Date of Award


Degree Type


Degree Name

Doctor of Philosophy



Major Professor

Faye V. Harrison

Committee Members

Benita J. Howell, Handel Kashope Wright, Mariana Leal Ferreira


Gated communities throughout the Sea Islands of South Carolina, Georgia, and northern Florida represent a postcolonial attempt at reinventing the plantation of the white imagination. Upon these contested landscapes, incompatible, historically transmitted epistemologies result in an ongoing power struggle between money and memory. Gullah/Geechee communities, descended from enslaved West and Central Africans whose exploited labor made world capitalism a social reality, inherited these islands at Emancipation and became self sufficient, isolated communities. A century later, the development of Sea Pines on Hilton Head Island, South Carolina would begin a trend of encroachment that has steadily gained momentum into the twenty first century. Within this cultural and political economy of racism, the Gullah have experienced overwhelming exploitation of their sociocultural institutions, resulting in land loss, economic and political marginalization, and forced acculturation that violate their universal human rights. This ongoing struggle against coloniality connects the Gullah to other diasporic communities encountering varying predicaments of white racism, couched in rhetorics of difference. Their response embodies an African spirit of resistance and survival that has brought them thus far.

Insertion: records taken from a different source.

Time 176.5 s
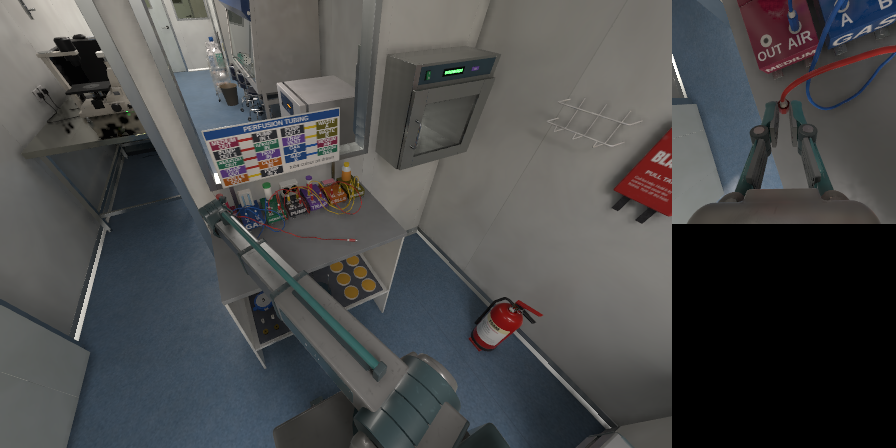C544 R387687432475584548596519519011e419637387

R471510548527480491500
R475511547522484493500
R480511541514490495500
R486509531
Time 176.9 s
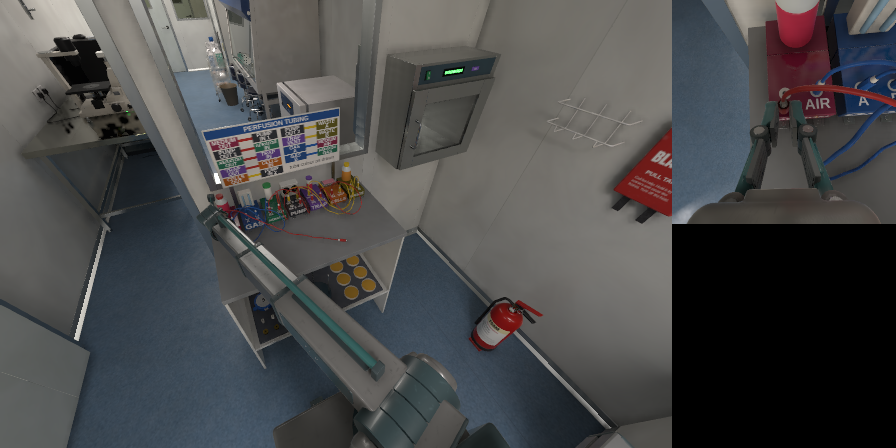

The spatial segregation of the Sea Islands has been accompanied by a romanticized reinterpretation of the "Old South" and the Lowcountry plantation. For the Gullah, this practice has translated into a reinvention of history that denies the collective memories intimately linking them to these recently appropriated spaces. This type of power-mediated use of space for purposes of exclusion reinforces a system of white privilege, thereby mapping racialized social inequalities onto the physical and cultural landscape.

This critical ethnographic analysis is a contribution to African Diaspora studies, framed within a reflexive political economy. Theoretically and methodologically, the findings of this research seek to contribute to five specific areas of anthropological inquiry: the anthropology of racism and race making as sites of cultural and political-economic struggle; the anthropology of space and place; critical interrogations of power, particularly as power relates to the production of knowledge and inventions of history; whiteness as the contemporary manifestation of coloniality; and experimental methods of ethnographic inquiry.